Le gustaban los dulces, las conversaciones telefónicas y las mujeres. Esta tarde vamos a merendar bien, repetía todas las tardes con una seguridad de travesura justificada en la excepción, como si se pudiera saltar por las orillas de la diabetes y de los años igual que los colegiales saltan por las arenas de la bahía de Cádiz. Y el mar entraba en la luz viva de sus ojos cuando el croissant (el cornetto de su exilio romano) entraba en el café, con el mismo rumor de felicidad y oleaje que sonaba en su voz, la voz que corría por los teléfonos de las seis de la mañana. ¿Estás despierto? Mira, voy a leerte este poema del Cancionero General, a ver si sabes de quién es. Después de tanto mar y tanto cielo, después de casi un siglo de ciudades y continentes, de guerras y exilios, de amores y amistades, los hilos del teléfono eran una raíz, una mano sonora para sujetarse al mundo, para unir Cádiz con Buenos Aires, La Habana con Roma, Madrid con Granada o un otoño de 1931 con una sonrisa y unas piernas jóvenes de 1989. A mí me gusta la mujer, repetía también, escudándose en la dignidad del artículo abstracto, en la aduana de la totalidad que dejaba por un momento los complicadísimos asuntos de faldas más allá de los dedos y los casos concretos. A Rafael le gustaba la vida, era el poeta de la vida, y por eso intentaba refugiarse de los años y la muerte en todas las trincheras, en los dulces, en las conversaciones telefónicas, en las mujeres, en el pelo largo, en el colorido de las camisas, en los versos de Garcilaso y en la amistad, en esa generosa amistad con la que salía de los libros de texto y de la Historia de la Literatura para convertirse en un compañero de viaje.Rafael temía a la muerte, sospechaba de sus bromas y sus acantilados. A veces nos decía que no merece la pena huir de ella, porque después de mucho viajar siempre está esperando, sin posibilidad de error, en una esquina precisa. En otras ocasiones, sin embargo, pensaba que la muerte puede confundir la fecha y la dirección de su carta, obligarnos a vivir el final que no nos tocaba. Federico no tuvo su muerte, comentaba Rafael, hubiese sido mucho más lógico que me fusilaran a mí..., y lo afirmaba sujetándose a la vida, con una nostalgia de merienda dulce y orilla salada, cruzando de las multitudes a la soledad, buscando la raíz de un amor o de un número de teléfono.

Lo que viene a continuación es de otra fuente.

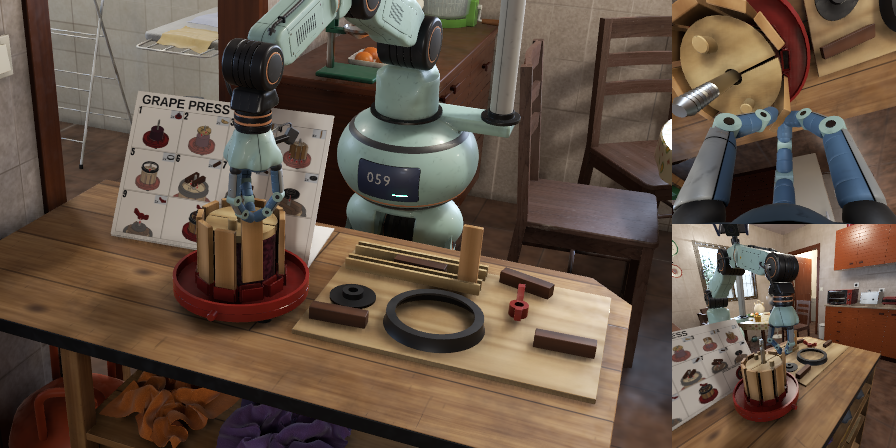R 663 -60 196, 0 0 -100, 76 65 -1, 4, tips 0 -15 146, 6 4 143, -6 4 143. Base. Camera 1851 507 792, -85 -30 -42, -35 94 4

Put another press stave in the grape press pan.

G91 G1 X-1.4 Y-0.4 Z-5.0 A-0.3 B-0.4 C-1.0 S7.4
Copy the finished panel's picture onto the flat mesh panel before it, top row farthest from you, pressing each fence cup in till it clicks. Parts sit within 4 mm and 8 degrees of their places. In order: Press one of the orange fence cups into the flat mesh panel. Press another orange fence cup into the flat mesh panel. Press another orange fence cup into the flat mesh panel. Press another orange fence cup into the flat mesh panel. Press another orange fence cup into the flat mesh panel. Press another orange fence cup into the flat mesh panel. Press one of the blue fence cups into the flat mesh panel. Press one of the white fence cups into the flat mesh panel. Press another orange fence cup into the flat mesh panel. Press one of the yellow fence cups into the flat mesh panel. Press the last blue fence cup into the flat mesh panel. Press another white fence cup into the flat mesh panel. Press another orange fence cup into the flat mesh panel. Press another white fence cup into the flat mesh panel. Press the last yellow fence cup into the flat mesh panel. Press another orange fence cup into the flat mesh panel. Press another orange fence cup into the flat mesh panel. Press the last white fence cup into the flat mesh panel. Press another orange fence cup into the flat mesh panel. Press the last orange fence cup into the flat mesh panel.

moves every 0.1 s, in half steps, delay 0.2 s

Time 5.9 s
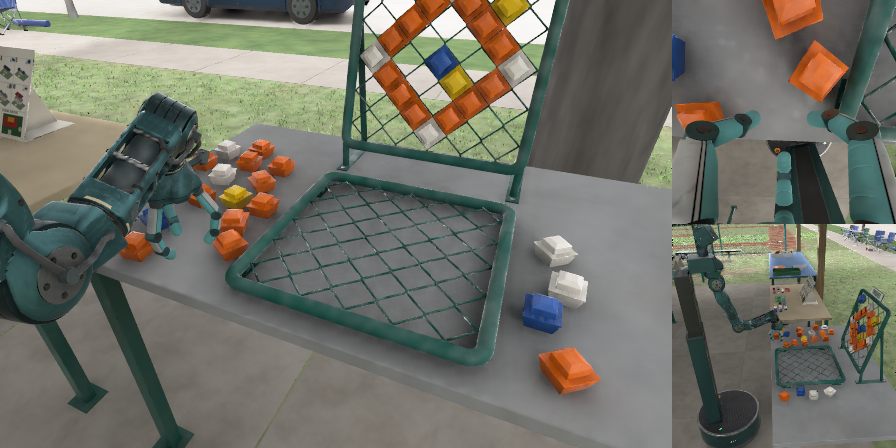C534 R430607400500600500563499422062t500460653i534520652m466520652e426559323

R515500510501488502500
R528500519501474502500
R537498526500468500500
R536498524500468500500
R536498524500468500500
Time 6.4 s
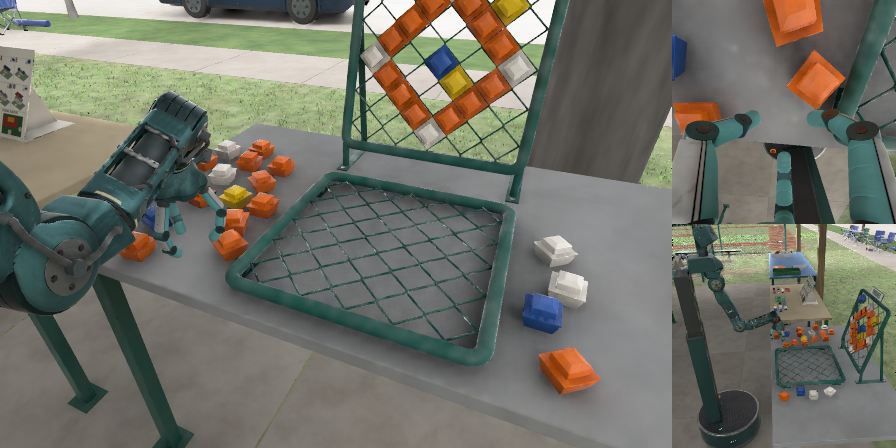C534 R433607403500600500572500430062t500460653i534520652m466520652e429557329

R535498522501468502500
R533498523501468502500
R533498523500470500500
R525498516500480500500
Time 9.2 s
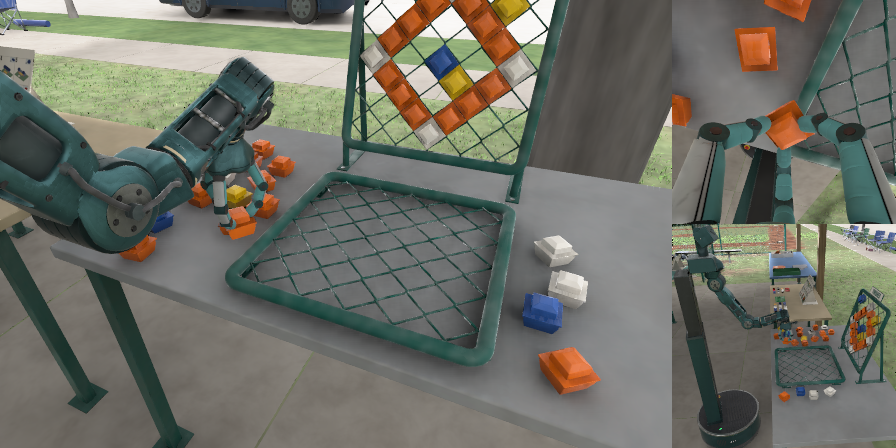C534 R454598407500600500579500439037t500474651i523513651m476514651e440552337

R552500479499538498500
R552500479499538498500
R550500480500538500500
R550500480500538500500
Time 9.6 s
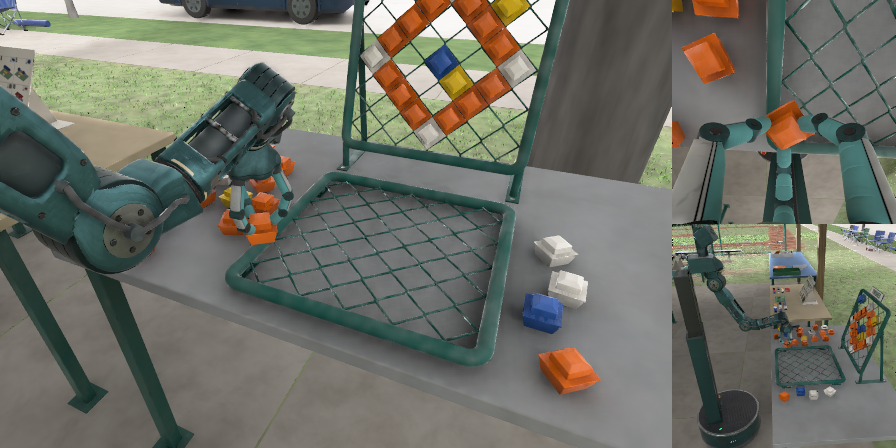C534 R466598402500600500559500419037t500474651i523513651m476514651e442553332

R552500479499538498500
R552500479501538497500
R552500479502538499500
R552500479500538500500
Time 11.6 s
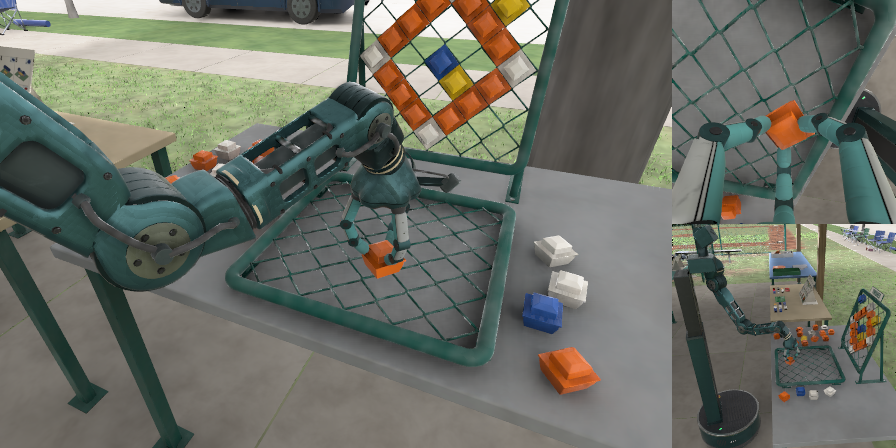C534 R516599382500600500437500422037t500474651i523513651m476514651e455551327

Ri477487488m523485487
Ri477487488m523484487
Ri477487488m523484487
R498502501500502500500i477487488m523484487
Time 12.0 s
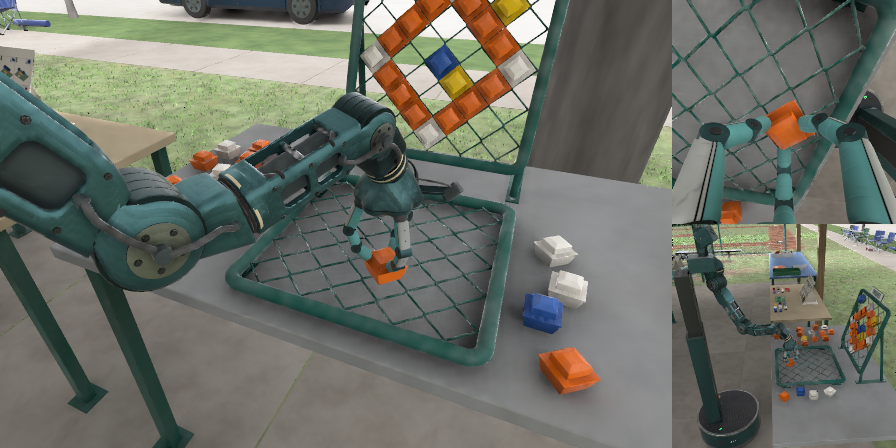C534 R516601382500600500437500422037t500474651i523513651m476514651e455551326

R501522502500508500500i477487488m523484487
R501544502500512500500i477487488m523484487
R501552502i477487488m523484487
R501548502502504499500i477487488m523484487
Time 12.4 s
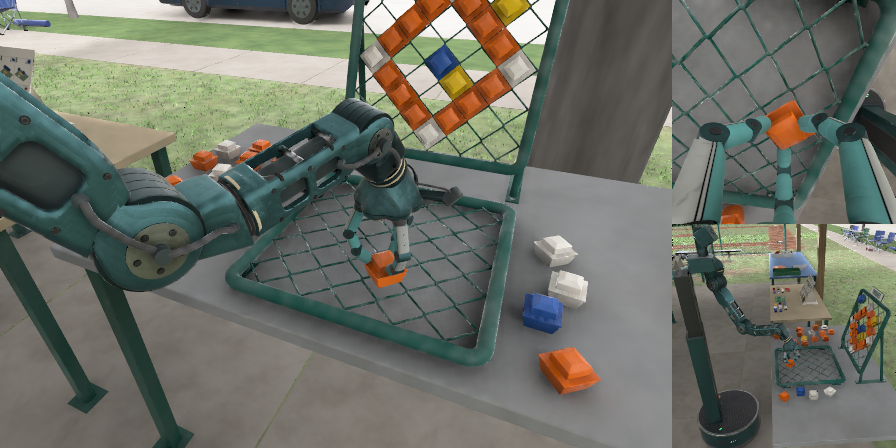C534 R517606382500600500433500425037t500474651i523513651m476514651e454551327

En las navidades de 1986, que pasó en mi casa, lo llevé a Almería para que se despidiera de su hermana Milagros, gravemente enferma. De vuelta, mientras el coche se hundía en la luz turbia de diciembre, empezó a imaginar mil formas distintas de su muerte ideal, mil maneras posibles de morir sin desaparecer. No es que vaya ahora a creer en Dios, me dijo, pero cuesta trabajo admitir que no va a quedar flotando ni siquiera el ruido de una sombra. Rafael imaginó entonces una penumbra infinita, algo así como el sosiego de quedarse dormido en un coche, bajo la luz del atardecer, en un viaje que no terminara nunca. Poco después Rafael se quedó dormido, y ya sólo abrió los ojos al entrar en Granada, sobresaltado por la parada del primer semáforo. Recuerdo la fragilidad sorprendida de su voz al preguntarme: ¿Hemos llegado a Roma?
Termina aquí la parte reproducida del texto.